Sur un plan similaire, quelle valeur faut-il attribuer aux prescriptions morales proclamées urbi et orbi par la communauté internationale sur un Continent où ses principes, son engouement, sa fermeté et ses sanctions s'appliquent différemment selon le pays et le moment, c'est-à-dire de façon inconsistante, voire arbitraire ? Plus précisément, de quelle légitimité peut se prévaloir une ancienne puissance coloniale qui, de jour, embrasse, soutient, finance, arme et décerne des satisfecits à des autocrates répugnants et, de nuit - juge et surtout partie - entretient des bases militaires dans des pays en conflit tout en se posant en donneuse de leçons de morale et en pontife de la démocratie ?

Poser ces questions alors que dans le cas ivoirien qui nous préoccupe la messe semble avoir été dite ne relève, ni de la provocation, ni de l'appel à l'inaction. Il s'agit au contraire de préalables qu'il faudrait intégrer à toute discussion sur la résolution d'une crise politique devenue le symptôme des déficits structurels des marchés politiques africains d'aujourd'hui, des errements d'une communauté internationale qui se rend trop souvent en Afrique avec le dilettantisme de gens qui vont en safari, et de l'immense colère qu'une décolonisation inachevée et pervertie a laissé dans les esprits de nombreux citoyens et intellectuels africains.

Par ailleurs, ce qui se joue à Abidjan n'est pas qu'une « affaire d'Africains ». Le différend ivoirien interpelle tous les peuples en quête de justice et de liberté. Alors que l'on s'accorde à dénoncer la crise du modèle démocratique y compris dans les vieux pays industriels, les leçons que l'on peut en tirer seraient donc utiles aux citoyens d'autres États de la planète. À l'heure de la mondialisation et des vives contradictions qu'elle ne cesse de produire, il s'agit en effet de redonner vie et substance au projet démocratique à la fois à l'échelle nationale et locale et à l'échelle planétaire, de remettre à jour les termes d'un contrat citoyen qui offre le cadre de stabilité à toute société humaine digne de ce nom, de circonscrire les conditions (forcément extrêmes) dans lesquelles le recours à la force peut être une option dans les relations entre États et au sein des États, et de réévaluer les conditions et modes d'engagement des acteurs internationaux dans les crises régionales et nationales.

Deux vérités incompatibles

Une élection a donc bel et bien eu lieu en Cote d'Ivoire. Officiellement, l'organisation des opérations pré électorales et du scrutin présidentiel ont duré trois ans (2007 à 2010). Elles auraient coûté 261 milliards de francs CFA, soit environ 57.000 francs CFA par votant. Sur cette somme, l'État de Cote d'Ivoire (c'est-à-dire les pauvres contribuables de ce pays où le revenu mensuel par habitant est de moins de 60.000 francs CFA aurait payé 242 milliards, soit 93%.

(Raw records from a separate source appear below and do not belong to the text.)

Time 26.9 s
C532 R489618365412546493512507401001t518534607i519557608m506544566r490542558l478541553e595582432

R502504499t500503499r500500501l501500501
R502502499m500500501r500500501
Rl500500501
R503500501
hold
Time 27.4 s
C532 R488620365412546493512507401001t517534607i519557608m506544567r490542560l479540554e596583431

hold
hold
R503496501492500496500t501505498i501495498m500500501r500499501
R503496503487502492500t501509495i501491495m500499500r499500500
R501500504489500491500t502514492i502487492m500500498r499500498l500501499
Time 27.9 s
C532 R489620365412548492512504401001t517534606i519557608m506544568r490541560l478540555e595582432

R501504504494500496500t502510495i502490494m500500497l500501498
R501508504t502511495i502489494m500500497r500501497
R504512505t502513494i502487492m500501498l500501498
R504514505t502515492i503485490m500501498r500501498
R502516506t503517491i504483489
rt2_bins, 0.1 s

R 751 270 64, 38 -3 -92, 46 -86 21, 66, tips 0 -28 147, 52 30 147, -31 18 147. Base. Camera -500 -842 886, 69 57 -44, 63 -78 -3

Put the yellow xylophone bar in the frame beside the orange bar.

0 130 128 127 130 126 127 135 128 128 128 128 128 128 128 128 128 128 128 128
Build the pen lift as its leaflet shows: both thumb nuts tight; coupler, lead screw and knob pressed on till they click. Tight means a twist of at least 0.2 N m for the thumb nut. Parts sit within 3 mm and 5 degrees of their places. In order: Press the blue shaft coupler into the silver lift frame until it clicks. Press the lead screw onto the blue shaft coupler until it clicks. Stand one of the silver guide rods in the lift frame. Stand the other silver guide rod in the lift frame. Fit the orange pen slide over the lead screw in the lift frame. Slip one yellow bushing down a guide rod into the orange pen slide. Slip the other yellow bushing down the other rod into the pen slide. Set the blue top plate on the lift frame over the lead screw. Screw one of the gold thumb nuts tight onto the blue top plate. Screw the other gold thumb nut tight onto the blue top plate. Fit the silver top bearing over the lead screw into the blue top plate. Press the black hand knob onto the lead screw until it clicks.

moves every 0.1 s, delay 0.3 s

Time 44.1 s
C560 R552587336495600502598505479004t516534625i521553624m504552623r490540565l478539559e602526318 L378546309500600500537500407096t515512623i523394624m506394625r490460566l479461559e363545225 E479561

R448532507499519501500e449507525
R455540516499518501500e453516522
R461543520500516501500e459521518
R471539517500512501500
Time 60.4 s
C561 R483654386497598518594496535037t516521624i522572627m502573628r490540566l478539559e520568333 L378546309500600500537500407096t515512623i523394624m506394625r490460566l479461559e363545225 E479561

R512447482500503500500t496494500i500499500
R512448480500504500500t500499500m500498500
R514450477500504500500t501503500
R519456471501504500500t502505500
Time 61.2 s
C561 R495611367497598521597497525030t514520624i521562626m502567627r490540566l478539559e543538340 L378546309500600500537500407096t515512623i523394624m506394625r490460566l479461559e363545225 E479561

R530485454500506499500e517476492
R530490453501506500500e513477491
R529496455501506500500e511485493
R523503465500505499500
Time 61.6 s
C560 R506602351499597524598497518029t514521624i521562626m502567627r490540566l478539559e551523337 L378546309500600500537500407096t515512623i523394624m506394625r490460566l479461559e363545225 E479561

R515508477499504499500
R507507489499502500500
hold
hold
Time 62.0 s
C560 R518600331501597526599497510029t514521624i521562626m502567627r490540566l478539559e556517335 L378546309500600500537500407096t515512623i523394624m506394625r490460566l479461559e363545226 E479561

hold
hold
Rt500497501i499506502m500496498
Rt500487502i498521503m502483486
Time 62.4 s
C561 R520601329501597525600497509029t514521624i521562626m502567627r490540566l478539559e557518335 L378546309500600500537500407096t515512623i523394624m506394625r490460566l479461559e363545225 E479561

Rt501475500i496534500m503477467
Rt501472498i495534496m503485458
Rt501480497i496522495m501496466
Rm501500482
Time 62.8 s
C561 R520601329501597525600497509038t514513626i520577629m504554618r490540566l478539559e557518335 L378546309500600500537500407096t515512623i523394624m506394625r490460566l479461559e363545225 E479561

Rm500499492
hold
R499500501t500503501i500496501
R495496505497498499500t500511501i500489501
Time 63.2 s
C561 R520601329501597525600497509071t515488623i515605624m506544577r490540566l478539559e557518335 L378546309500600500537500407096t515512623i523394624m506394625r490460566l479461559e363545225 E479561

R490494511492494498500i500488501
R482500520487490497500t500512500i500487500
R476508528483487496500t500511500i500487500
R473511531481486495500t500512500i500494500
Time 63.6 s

Élu en octobre 2000 lors d'un scrutin qu'il n'avait pas organisé, Laurent Gbagbo avait été finalement reconnu et accepté comme Président de la République par la classe politique ivoirienne. Moins de deux ans plus tard, alors que personne ne remettait plus en cause sa légitimité, son régime avait été la cible d'une sanglante tentative de coup d'état. Ni Alassane Ouattara, ni Henri Konan Bédié, ni la CEDEAO, ni la France, ni la communauté internationale n'avaient, à l'époque, proposé une intervention militaire pour protéger un gouvernement dont tous reconnaissaient pourtant la légalité.

Au contraire, les promoteurs du putsch avorté de septembre 2002 ont bénéficié des honneurs de la République. Ils ont occupé militairement la moitié nord du pays qu'ils ont gouverné à leur guise, et leur chef a fini par se faire nommer Premier ministre. Le mandat présidentiel de Laurent Gbagbo s'étant achevé en 2005, il est quand même resté au pouvoir, estimant à tort ou à raison que le contrôle d'une partie du territoire par la rébellion armée lui imposait de demeurer à la magistrature suprême jusqu'à ce qu'une solution de sortie de crise soit trouvée.

Nul ne conteste que l'élection présidentielle de 2010 s'est déroulée dans des conditions peu optimales - la « partition » de fait du territoire national, une souveraineté passablement ébréchée en conséquence de divers compromis boiteux, et un processus inachevé de désarmement de la rébellion. La Commission Électorale Indépendante (CEI) chargée, d'après la Constitution et la loi électorale d'organiser les élections et d'en proclamer les résultats provisoires selon le mode du « consensus » n'a pu le faire dans le délai officiel des 72 heures après la fermeture des bureaux de vote. Ses 31 membres n'ayant pas pu trouver le « consensus » requis par les accords signés par les parties, son Président s'est fait conduire en pleine nuit par deux ambassadeurs occidentaux au siège de campagne du candidat Alassane Ouattara pour proclamer unilatéralement ce dernier vainqueur.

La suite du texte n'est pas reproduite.